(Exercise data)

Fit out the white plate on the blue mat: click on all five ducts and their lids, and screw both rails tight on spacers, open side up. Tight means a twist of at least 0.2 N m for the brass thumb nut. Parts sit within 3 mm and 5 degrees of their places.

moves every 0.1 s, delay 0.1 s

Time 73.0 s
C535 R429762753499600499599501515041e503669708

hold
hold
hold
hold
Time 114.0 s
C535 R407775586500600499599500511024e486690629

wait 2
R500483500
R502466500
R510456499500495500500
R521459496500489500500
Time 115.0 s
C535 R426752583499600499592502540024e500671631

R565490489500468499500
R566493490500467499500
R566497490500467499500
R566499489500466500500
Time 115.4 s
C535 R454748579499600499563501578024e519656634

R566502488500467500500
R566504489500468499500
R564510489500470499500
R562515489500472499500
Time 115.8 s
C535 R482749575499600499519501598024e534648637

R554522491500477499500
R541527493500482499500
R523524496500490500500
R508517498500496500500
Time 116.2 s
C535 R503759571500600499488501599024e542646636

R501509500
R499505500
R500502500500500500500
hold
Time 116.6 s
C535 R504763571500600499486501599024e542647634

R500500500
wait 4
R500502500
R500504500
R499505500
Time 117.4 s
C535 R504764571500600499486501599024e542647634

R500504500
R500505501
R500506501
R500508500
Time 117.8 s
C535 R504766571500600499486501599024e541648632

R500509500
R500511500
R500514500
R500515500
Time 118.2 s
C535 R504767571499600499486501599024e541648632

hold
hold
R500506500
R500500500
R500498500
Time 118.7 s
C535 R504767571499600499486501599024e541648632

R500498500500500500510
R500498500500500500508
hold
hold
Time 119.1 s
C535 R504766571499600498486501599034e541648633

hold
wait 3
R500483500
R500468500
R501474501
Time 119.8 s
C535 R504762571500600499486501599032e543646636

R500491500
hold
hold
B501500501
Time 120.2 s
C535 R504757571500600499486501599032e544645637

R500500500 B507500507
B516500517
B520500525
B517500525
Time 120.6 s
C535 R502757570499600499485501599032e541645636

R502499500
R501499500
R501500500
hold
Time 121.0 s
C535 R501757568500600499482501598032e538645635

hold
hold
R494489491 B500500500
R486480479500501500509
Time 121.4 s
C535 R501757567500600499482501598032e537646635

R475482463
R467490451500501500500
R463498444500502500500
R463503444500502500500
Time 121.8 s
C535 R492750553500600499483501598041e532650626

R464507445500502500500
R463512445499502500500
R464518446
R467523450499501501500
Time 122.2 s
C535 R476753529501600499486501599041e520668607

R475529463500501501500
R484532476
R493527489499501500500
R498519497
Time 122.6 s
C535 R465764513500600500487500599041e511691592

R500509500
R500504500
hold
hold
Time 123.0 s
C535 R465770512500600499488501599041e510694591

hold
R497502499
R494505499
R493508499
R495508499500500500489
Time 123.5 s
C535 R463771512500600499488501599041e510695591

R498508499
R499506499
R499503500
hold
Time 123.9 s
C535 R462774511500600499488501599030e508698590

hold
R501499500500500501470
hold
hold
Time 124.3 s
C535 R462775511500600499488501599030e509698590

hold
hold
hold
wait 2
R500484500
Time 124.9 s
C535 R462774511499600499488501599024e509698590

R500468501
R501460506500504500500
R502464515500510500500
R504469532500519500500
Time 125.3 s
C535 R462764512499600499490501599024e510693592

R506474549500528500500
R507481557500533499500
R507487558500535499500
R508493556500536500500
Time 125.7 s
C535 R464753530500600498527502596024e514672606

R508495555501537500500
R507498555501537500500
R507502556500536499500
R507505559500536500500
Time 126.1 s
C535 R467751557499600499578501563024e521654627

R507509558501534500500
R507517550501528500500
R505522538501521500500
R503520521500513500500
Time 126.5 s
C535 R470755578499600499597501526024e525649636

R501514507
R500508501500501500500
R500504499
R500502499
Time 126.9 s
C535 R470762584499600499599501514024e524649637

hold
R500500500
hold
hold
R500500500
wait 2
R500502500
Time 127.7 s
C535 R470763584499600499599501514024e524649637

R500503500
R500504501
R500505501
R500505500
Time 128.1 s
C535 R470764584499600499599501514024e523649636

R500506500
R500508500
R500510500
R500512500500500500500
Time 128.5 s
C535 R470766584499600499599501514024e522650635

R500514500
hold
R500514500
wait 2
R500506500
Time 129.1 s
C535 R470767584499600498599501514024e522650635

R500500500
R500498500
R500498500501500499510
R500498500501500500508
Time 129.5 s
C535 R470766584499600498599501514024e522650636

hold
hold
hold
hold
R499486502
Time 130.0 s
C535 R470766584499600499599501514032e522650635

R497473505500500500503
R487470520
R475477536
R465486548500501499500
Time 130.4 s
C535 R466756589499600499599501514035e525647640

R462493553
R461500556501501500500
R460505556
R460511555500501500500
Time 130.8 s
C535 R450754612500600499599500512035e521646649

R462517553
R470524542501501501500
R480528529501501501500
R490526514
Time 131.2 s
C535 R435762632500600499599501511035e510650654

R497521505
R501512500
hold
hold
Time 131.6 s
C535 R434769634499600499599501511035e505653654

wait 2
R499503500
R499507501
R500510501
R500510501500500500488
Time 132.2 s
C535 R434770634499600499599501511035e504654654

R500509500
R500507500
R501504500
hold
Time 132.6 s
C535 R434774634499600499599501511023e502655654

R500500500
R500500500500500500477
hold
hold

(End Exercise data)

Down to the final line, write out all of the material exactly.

Fit out the white plate on the blue mat: click on all five ducts and their lids, and screw both rails tight on spacers, open side up. Tight means a twist of at least 0.2 N m for the brass thumb nut. Parts sit within 3 mm and 5 degrees of their places.

moves every 0.1 s, delay 0.1 s

Time 73.0 s
C535 R429762753499600499599501515041e503669708

hold
hold
hold
hold
Time 114.0 s
C535 R407775586500600499599500511024e486690629

wait 2
R500483500
R502466500
R510456499500495500500
R521459496500489500500
Time 115.0 s
C535 R426752583499600499592502540024e500671631

R565490489500468499500
R566493490500467499500
R566497490500467499500
R566499489500466500500
Time 115.4 s
C535 R454748579499600499563501578024e519656634

R566502488500467500500
R566504489500468499500
R564510489500470499500
R562515489500472499500
Time 115.8 s
C535 R482749575499600499519501598024e534648637

R554522491500477499500
R541527493500482499500
R523524496500490500500
R508517498500496500500
Time 116.2 s
C535 R503759571500600499488501599024e542646636

R501509500
R499505500
R500502500500500500500
hold
Time 116.6 s
C535 R504763571500600499486501599024e542647634

R500500500
wait 4
R500502500
R500504500
R499505500
Time 117.4 s
C535 R504764571500600499486501599024e542647634

R500504500
R500505501
R500506501
R500508500
Time 117.8 s
C535 R504766571500600499486501599024e541648632

R500509500
R500511500
R500514500
R500515500
Time 118.2 s
C535 R504767571499600499486501599024e541648632

hold
hold
R500506500
R500500500
R500498500
Time 118.7 s
C535 R504767571499600499486501599024e541648632

R500498500500500500510
R500498500500500500508
hold
hold
Time 119.1 s
C535 R504766571499600498486501599034e541648633

hold
wait 3
R500483500
R500468500
R501474501
Time 119.8 s
C535 R504762571500600499486501599032e543646636

R500491500
hold
hold
B501500501
Time 120.2 s
C535 R504757571500600499486501599032e544645637

R500500500 B507500507
B516500517
B520500525
B517500525
Time 120.6 s
C535 R502757570499600499485501599032e541645636

R502499500
R501499500
R501500500
hold
Time 121.0 s
C535 R501757568500600499482501598032e538645635

hold
hold
R494489491 B500500500
R486480479500501500509
Time 121.4 s
C535 R501757567500600499482501598032e537646635

R475482463
R467490451500501500500
R463498444500502500500
R463503444500502500500
Time 121.8 s
C535 R492750553500600499483501598041e532650626

R464507445500502500500
R463512445499502500500
R464518446
R467523450499501501500
Time 122.2 s
C535 R476753529501600499486501599041e520668607

R475529463500501501500
R484532476
R493527489499501500500
R498519497
Time 122.6 s
C535 R465764513500600500487500599041e511691592

R500509500
R500504500
hold
hold
Time 123.0 s
C535 R465770512500600499488501599041e510694591

hold
R497502499
R494505499
R493508499
R495508499500500500489
Time 123.5 s
C535 R463771512500600499488501599041e510695591

R498508499
R499506499
R499503500
hold
Time 123.9 s
C535 R462774511500600499488501599030e508698590

hold
R501499500500500501470
hold
hold
Time 124.3 s
C535 R462775511500600499488501599030e509698590

hold
hold
hold
wait 2
R500484500
Time 124.9 s
C535 R462774511499600499488501599024e509698590

R500468501
R501460506500504500500
R502464515500510500500
R504469532500519500500
Time 125.3 s
C535 R462764512499600499490501599024e510693592

R506474549500528500500
R507481557500533499500
R507487558500535499500
R508493556500536500500
Time 125.7 s
C535 R464753530500600498527502596024e514672606

R508495555501537500500
R507498555501537500500
R507502556500536499500
R507505559500536500500
Time 126.1 s
C535 R467751557499600499578501563024e521654627

R507509558501534500500
R507517550501528500500
R505522538501521500500
R503520521500513500500
Time 126.5 s
C535 R470755578499600499597501526024e525649636

R501514507
R500508501500501500500
R500504499
R500502499
Time 126.9 s
C535 R470762584499600499599501514024e524649637

hold
R500500500
hold
hold
R500500500
wait 2
R500502500
Time 127.7 s
C535 R470763584499600499599501514024e524649637

R500503500
R500504501
R500505501
R500505500
Time 128.1 s
C535 R470764584499600499599501514024e523649636

R500506500
R500508500
R500510500
R500512500500500500500
Time 128.5 s
C535 R470766584499600499599501514024e522650635

R500514500
hold
R500514500
wait 2
R500506500
Time 129.1 s
C535 R470767584499600498599501514024e522650635

R500500500
R500498500
R500498500501500499510
R500498500501500500508
Time 129.5 s
C535 R470766584499600498599501514024e522650636

hold
hold
hold
hold
R499486502
Time 130.0 s
C535 R470766584499600499599501514032e522650635

R497473505500500500503
R487470520
R475477536
R465486548500501499500
Time 130.4 s
C535 R466756589499600499599501514035e525647640

R462493553
R461500556501501500500
R460505556
R460511555500501500500
Time 130.8 s
C535 R450754612500600499599500512035e521646649

R462517553
R470524542501501501500
R480528529501501501500
R490526514
Time 131.2 s
C535 R435762632500600499599501511035e510650654

R497521505
R501512500
hold
hold
Time 131.6 s
C535 R434769634499600499599501511035e505653654

wait 2
R499503500
R499507501
R500510501
R500510501500500500488
Time 132.2 s
C535 R434770634499600499599501511035e504654654

R500509500
R500507500
R501504500
hold
Time 132.6 s
C535 R434774634499600499599501511023e502655654

R500500500
R500500500500500500477
hold
hold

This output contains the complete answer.